The blog gives a nice summary of why parallel processing is important.

Hardware Support for Parallelism
Let's start with an overview of the supported parallelism available today in modern processors. First there is processor-level parallelism involving instruction pipelining and other techniques handled by the processor. These are all optimized by compilers and runtime environments such as the Java Virtual Machine. This goodness is available to all developers without much effort on our part.

Recently commodity multicore processors have brought parallelism into the mainstream. As we move into many-core systems, we now have available essentially a "cluster in a box." But, software has lagged behind hardware in the area of parallelism. As a result, many of today's multicore systems are woefully under-utilized. We need a paradigm shift to a new programming model that embraces this high level of parallelism from the start, making it easy for developers to create highly scalable applications. However, focusing only on cores doesn't take into account the whole system. Data-intensive applications by definition have significant amounts of I/O operations. A parallel programming model must take into account parallelizing I/O operations with compute. Otherwise we'll be unable to build applications that can keep the multicore monster fed and happy.

Virtualization is a popular way to divvy up multicore machines. This is essentially treating a single machine as multiple, separate machines. Each virtual slice has its function to provide and each operates somewhat independently. This works well for splitting up IT types of functions such as email servers, and web servers. But it doesn't help with the problem of crunching big data. For big data types of problems, taking advantage of the whole machine, the "cluster in a box," is imperative.

Scale-out, using multiple machines to execute big data jobs, is another way to implement parallelism. This technique has been around for ages and is seeing new instantiations in systems such as Hadoop, built on the Map-Reduce design pattern. Scaling out to large cluster systems certainly has its advantages and is absolutely required for the Internet-scale data problem. It does however introduce inefficiencies that can be critical barriers to full utilization in smaller cluster configurations (less than 100-node size clusters).

The Next Step for Hadoop
In a talk on Hadoop, Jeff Hammerbacher stated, "More programmer-friendly parallel dataflow languages await discovery, I think. MapReduce is one (small) step in that direction." His talk is summarized in this blog. As Jeff points out, Map-Reduce is a great first step, but is lacking as a programming model. Integrating dataflow with the scale-out capabilities available in frameworks such as Hadoop offers the next big step in handling big data.

Dataflow Programming
Dataflow architecture is based on the concept of using a dataflow graph for program execution. A dataflow graph consists of nodes that are computational elements. The edges in a dataflow graph provide data paths between nodes. A dataflow graph is directed and acyclic (DAG). Figure 1 provides a snapshot of an executing dataflow application. Note how all of the nodes are executing in parallel, flowing data in a pipeline fashion.

Figure 1

Nodes in the graph do work by reading data from their input flow(s), transforming the data and pushing the results to their outputs. Nodes that provide connectivity may have only input or output flows. A graph is constructed by creating nodes and linking their data flows together. Once a graph is constructed and executed, the connectivity nodes begin reading data and pushing it downstream. Downstream consumers read the data, process it and send their results downstream. This results in pipeline parallelism, allowing each node in the graph to run in parallel as the pipeline begins to fill.
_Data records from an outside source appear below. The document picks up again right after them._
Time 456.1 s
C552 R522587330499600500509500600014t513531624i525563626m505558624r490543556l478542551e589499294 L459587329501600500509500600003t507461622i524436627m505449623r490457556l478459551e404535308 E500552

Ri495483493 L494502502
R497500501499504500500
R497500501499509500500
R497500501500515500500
Dataflow provides a computational model. A dataflow graph must first be constructed before it can be executed. This leads to a very nice modularity: creating building blocks (nodes) that can be plugged together in an endless number of ways to create complex applications. This model is analogous to the UNIX shell model. With the UNIX shell, you can string together multiple commands that are pipelined for execution. Each command reads its input, does something with the data and writes to its output. The commands operate independently in the sense that they don't care what is upstream or downstream from them. It is up to the pipeline composer (the end user) to create the pipeline correctly to process the data as wanted. Dataflow is very similar to this model, but provides more capabilities.

The dataflow architecture provides flow control. Flow control prevents fast producers from overrunning slower consumers. Flow control is inherent in the way dataflow works and puts no burden on the programmer to deal with issues such as deadlock or race conditions.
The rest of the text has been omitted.